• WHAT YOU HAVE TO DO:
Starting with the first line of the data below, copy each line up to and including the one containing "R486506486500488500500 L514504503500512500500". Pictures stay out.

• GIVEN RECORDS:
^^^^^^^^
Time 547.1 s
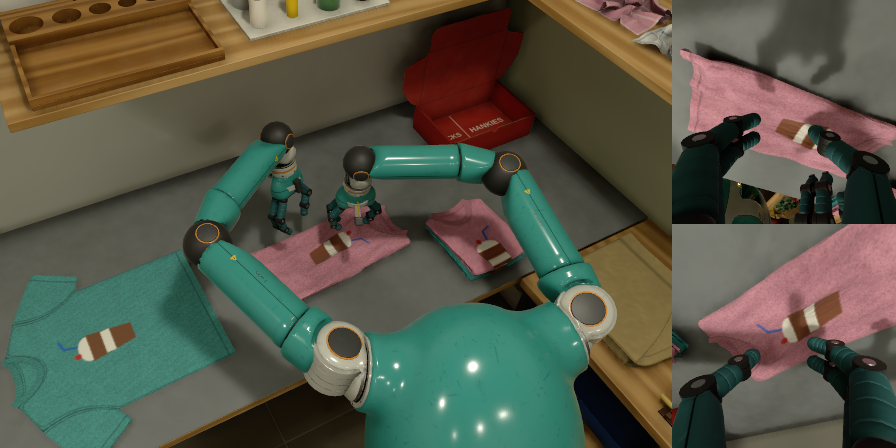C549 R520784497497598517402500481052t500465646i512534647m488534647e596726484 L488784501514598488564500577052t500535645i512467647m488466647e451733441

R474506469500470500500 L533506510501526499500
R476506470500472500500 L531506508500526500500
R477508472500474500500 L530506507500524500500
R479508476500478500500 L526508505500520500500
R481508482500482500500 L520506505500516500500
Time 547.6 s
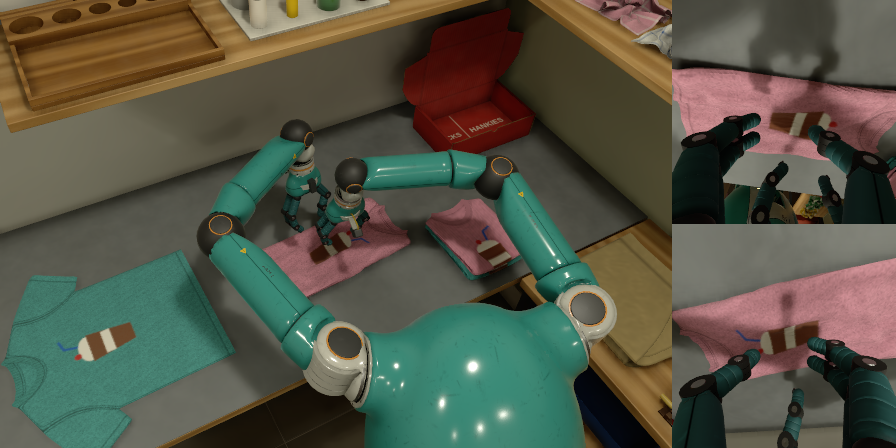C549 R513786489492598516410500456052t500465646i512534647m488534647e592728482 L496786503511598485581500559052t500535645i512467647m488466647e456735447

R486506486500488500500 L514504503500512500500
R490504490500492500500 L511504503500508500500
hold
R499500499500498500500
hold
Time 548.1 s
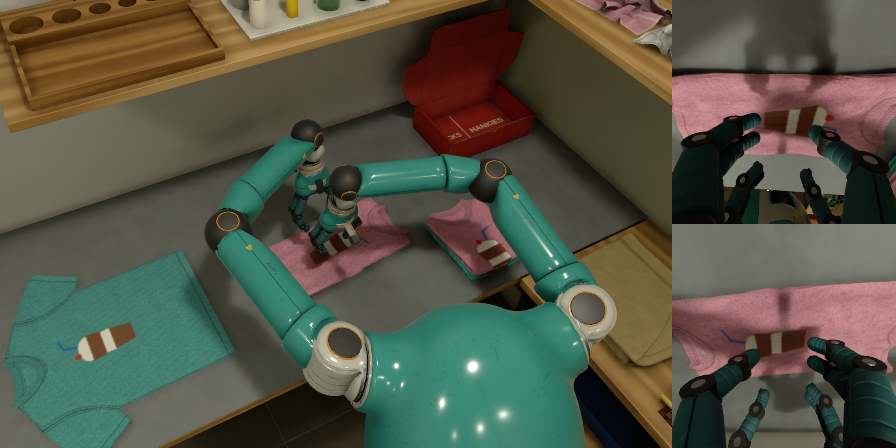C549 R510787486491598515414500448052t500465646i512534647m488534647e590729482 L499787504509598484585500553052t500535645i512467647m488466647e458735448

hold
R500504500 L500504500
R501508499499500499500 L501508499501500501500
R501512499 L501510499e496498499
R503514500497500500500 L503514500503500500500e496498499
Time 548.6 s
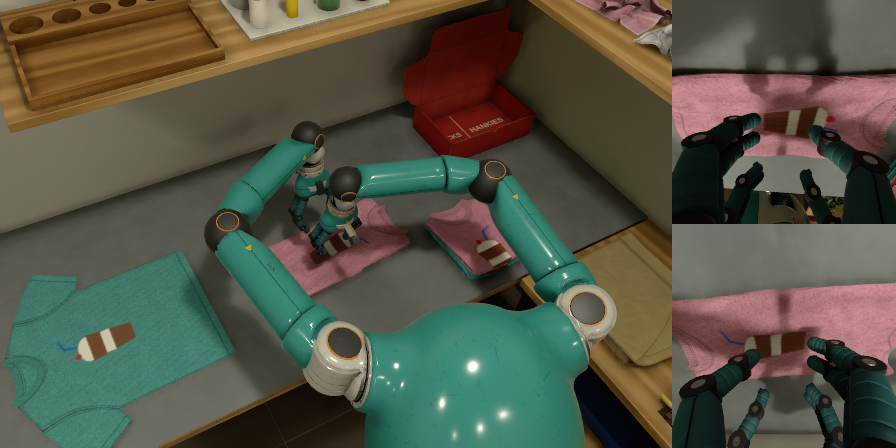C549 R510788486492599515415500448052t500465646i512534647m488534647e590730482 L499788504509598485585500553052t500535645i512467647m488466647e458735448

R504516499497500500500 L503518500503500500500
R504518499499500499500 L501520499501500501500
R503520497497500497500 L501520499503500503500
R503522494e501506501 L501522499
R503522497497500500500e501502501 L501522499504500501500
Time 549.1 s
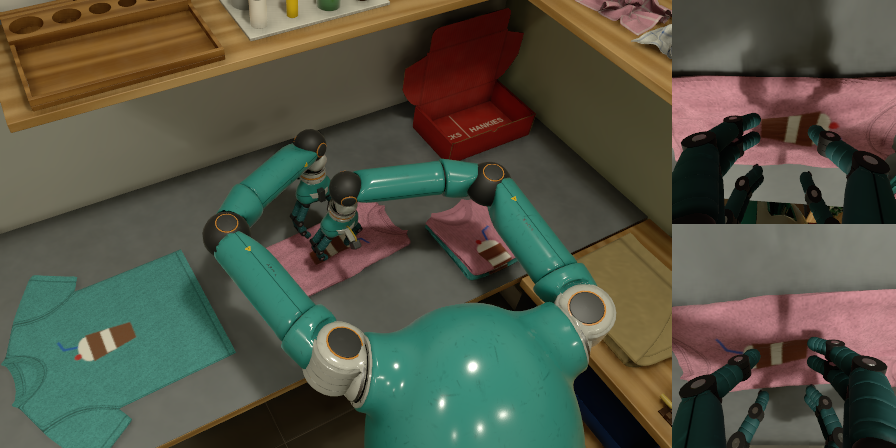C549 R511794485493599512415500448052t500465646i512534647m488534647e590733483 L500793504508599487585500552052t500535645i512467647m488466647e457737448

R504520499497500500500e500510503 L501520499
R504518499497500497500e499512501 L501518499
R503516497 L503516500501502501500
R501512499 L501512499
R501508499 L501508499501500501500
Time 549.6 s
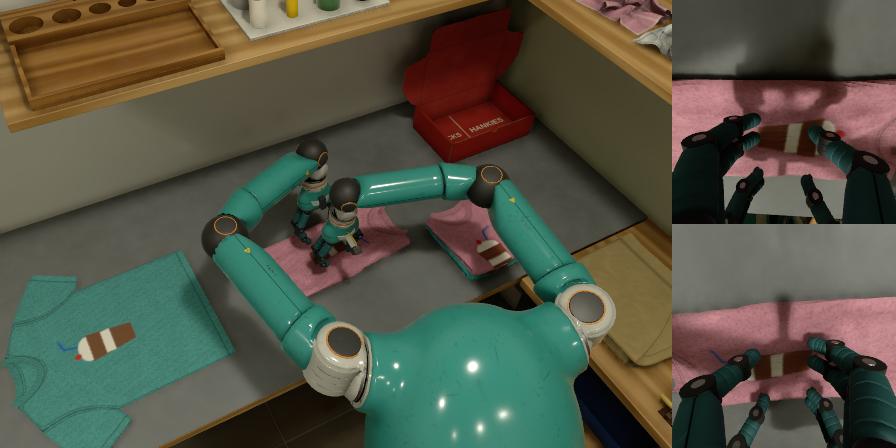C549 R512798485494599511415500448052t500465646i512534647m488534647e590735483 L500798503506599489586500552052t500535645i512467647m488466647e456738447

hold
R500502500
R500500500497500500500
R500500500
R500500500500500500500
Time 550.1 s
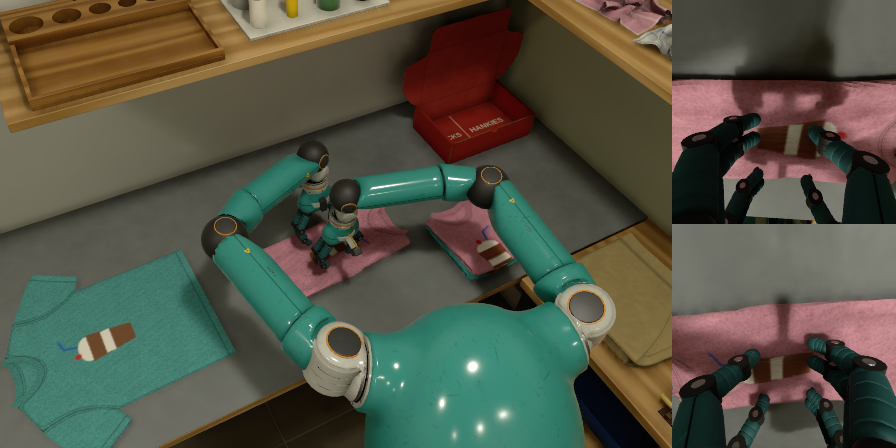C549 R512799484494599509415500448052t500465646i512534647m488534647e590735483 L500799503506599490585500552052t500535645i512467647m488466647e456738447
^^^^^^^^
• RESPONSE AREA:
Time 547.1 s
C549 R520784497497598517402500481052t500465646i512534647m488534647e596726484 L488784501514598488564500577052t500535645i512467647m488466647e451733441

R474506469500470500500 L533506510501526499500
R476506470500472500500 L531506508500526500500
R477508472500474500500 L530506507500524500500
R479508476500478500500 L526508505500520500500
R481508482500482500500 L520506505500516500500
Time 547.6 s
C549 R513786489492598516410500456052t500465646i512534647m488534647e592728482 L496786503511598485581500559052t500535645i512467647m488466647e456735447

R486506486500488500500 L514504503500512500500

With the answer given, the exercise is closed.